Saturday, September 29th, 2007

friday i came home from work a little early because it was time to be tired. after resting a bit, i started prepping for tonight’s party by consolidating the gifts from last weekend’s shower. i had them all in their original bags while i wrote the thank you notes, but i wanted them all sort of “away” before they house got full of folks.

i worked too hard. i know that. i irritated my bursitis and my swollen-ish ankles got seriously swollen. ah well, it was fun and worth it. afterwards i went to sit on the couch for a while and make up for all that labor. charlotte woke up, did a little yoga (lots of stretches) and went back to sleep. about an hour later, i got up to change back into “going out” clothes (ie: jeans and a tshirt for running errands) and noticed that my stomach was a different shape.

charlotte is lightening!

i look like a man with a beer gut hanging over his pants, without having anything constricting at my “waist”. my belly button had been pointing straight forward, now points to a spot about two feet in front of me on the floor. i can no longer set things on the top of my stomach because there’s a slope where the shelf used to be. unfortunately this also means that she has all new places to kick and stretch, fun new nerves and body parts to press on, and *plenty* of room for her feet to move about by my ribs, but i’ll take it.

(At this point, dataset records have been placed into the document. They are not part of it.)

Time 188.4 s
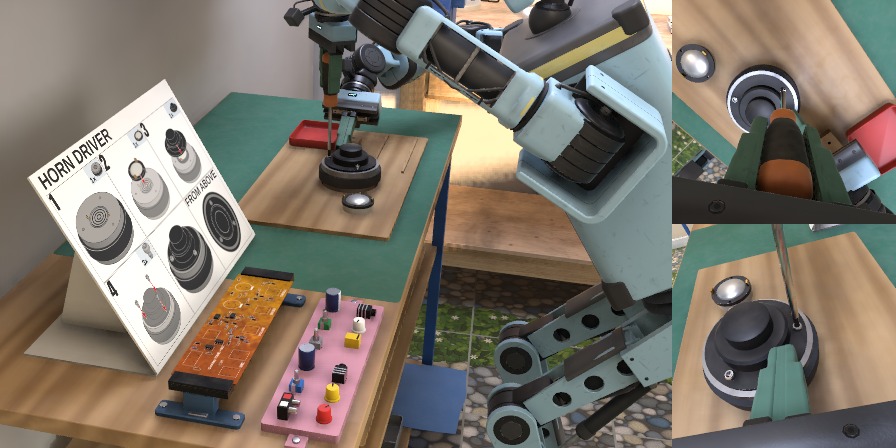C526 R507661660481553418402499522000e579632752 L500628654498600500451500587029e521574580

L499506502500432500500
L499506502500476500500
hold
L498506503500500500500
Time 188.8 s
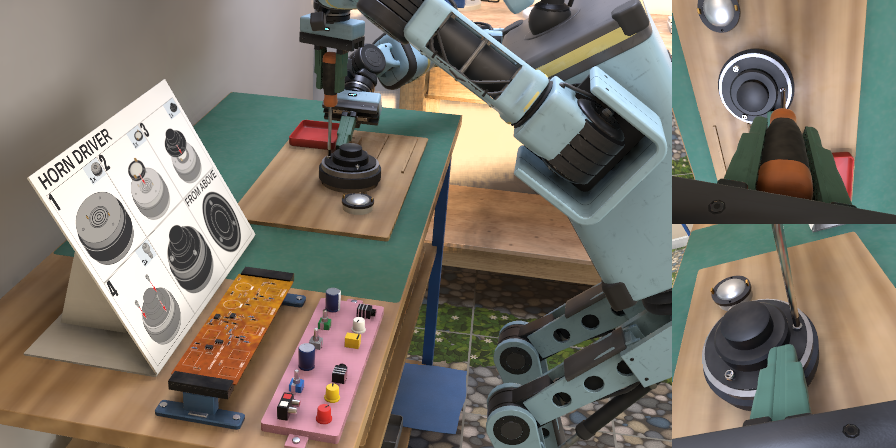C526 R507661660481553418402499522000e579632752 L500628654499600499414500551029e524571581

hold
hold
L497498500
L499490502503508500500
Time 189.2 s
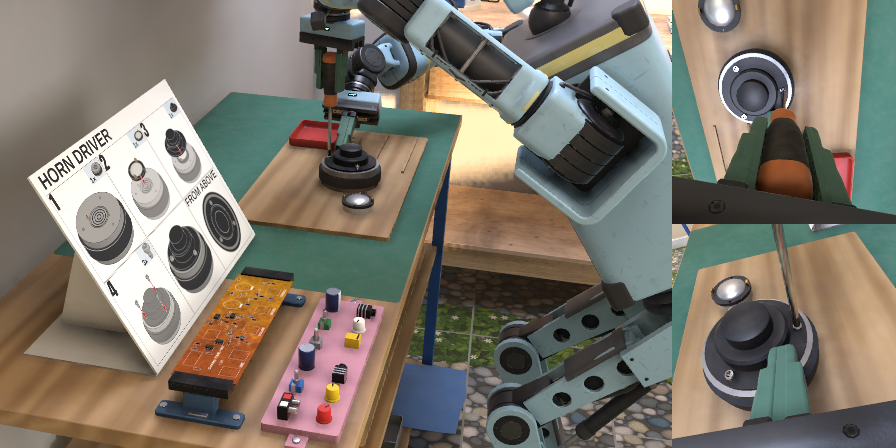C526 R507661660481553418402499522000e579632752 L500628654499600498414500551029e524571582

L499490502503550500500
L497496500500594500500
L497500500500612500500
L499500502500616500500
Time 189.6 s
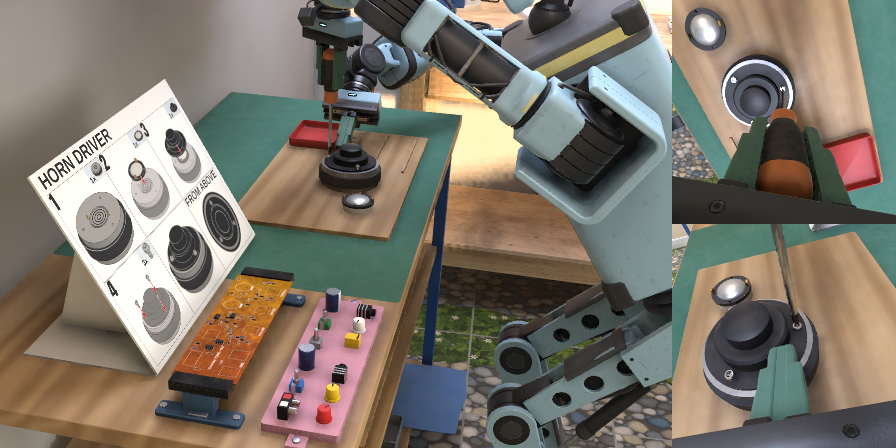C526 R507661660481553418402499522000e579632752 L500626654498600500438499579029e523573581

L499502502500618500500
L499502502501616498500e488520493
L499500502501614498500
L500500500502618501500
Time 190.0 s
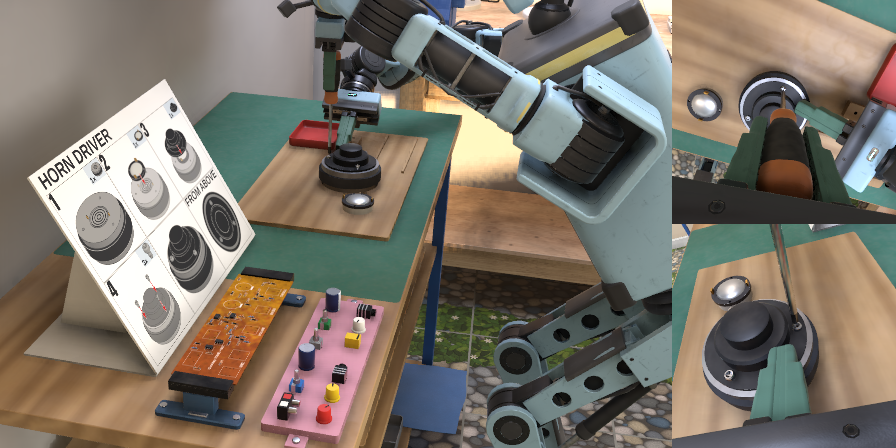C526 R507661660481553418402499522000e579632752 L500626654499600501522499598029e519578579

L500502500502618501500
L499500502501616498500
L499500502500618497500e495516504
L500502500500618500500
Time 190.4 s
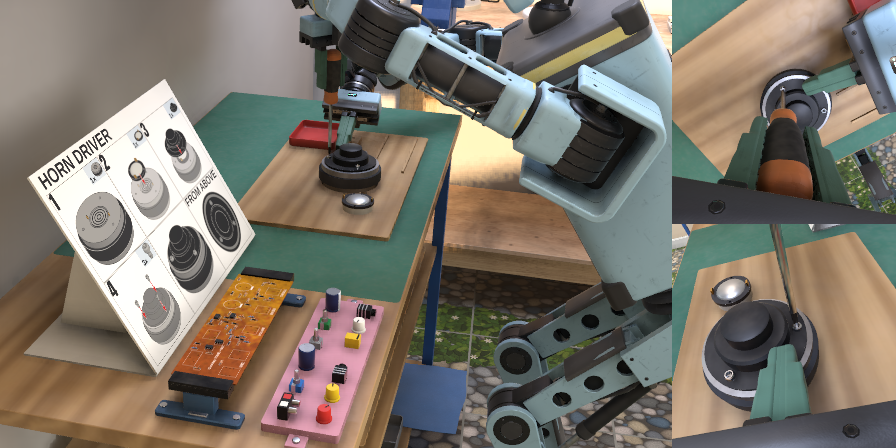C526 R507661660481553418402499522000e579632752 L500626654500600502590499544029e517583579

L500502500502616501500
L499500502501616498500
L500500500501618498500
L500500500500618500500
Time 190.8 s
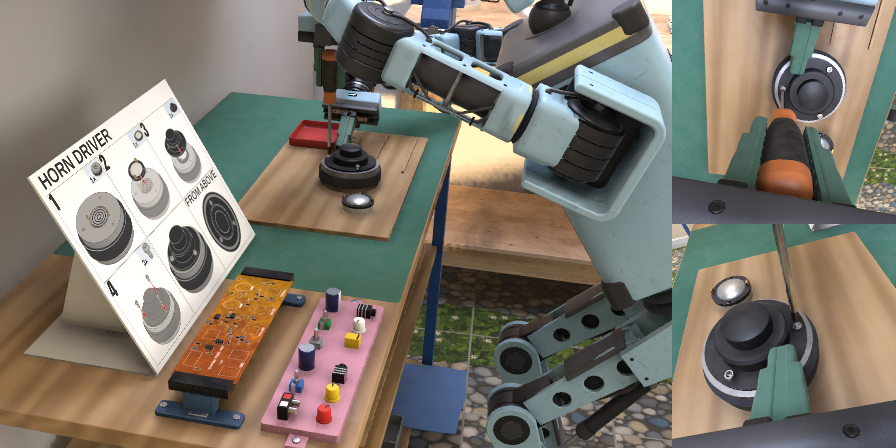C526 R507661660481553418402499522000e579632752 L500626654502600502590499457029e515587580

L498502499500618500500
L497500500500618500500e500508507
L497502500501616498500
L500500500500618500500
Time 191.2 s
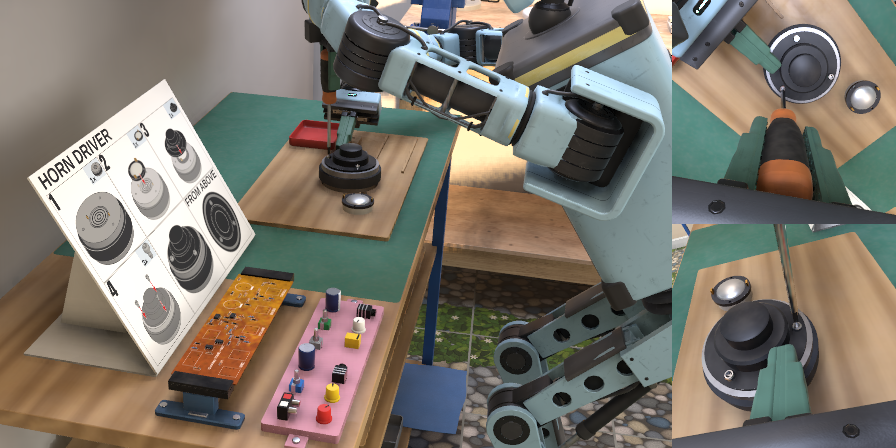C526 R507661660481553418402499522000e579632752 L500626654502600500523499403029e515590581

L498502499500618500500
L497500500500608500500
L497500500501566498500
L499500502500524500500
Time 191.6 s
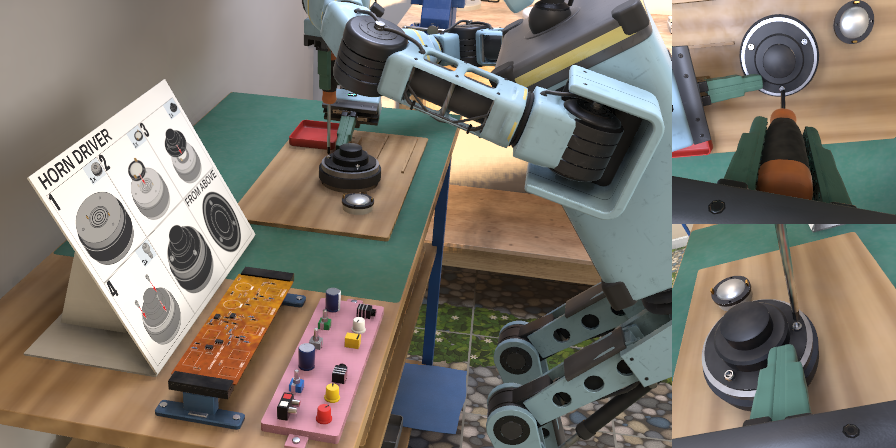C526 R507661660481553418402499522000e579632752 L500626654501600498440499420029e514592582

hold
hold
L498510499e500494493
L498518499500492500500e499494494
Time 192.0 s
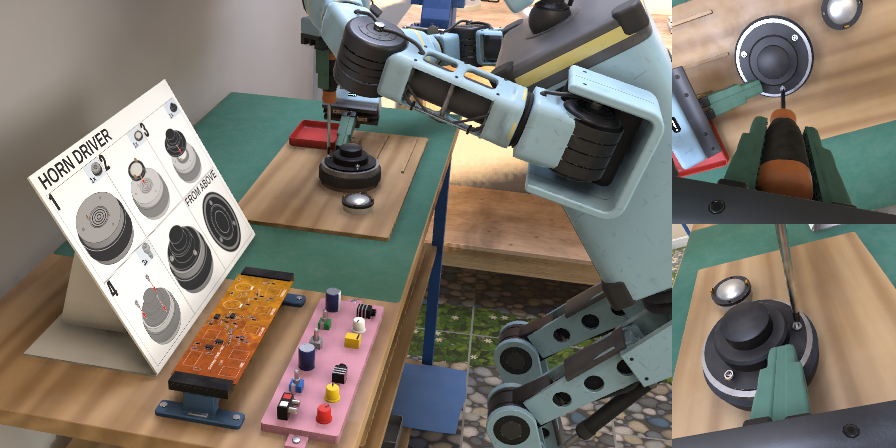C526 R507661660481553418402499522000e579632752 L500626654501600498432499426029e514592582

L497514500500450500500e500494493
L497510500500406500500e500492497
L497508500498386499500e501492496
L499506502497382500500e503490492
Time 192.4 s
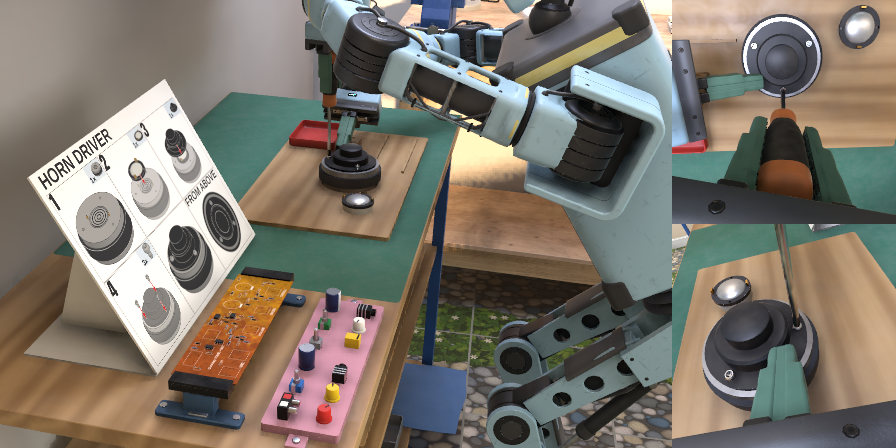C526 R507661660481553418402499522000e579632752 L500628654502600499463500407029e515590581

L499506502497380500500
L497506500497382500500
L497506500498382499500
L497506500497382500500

i know this isn’t really any indicator of anything other than i’m a first time mother nearing the end of her pregnancy. it’s not like lightening occurs exactly 2 weeks before labor or anything, but it’s progress and progress makes me happy.

in other news, our friends had their baby earlier this week. this is significant outside of the realm of generally happy news because her due date was a month ahead of mine. there is only one more baby in queue before charlotte and the two others that are due the first few days in november. visiting elisabeth in the hospital was another “now please” boost as well. i held her and all i could think of was charlotte and how much i wanted to meet her.